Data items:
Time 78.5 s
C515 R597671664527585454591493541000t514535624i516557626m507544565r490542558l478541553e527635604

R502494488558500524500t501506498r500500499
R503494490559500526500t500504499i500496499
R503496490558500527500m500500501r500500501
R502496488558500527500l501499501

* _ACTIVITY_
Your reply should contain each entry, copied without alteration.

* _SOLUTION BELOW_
Time 78.5 s
C515 R597671664527585454591493541000t514535624i516557626m507544565r490542558l478541553e527635604

R502494488558500524500t501506498r500500499
R503494490559500526500t500504499i500496499
R503496490558500527500m500500501r500500501
R502496488558500527500l501499501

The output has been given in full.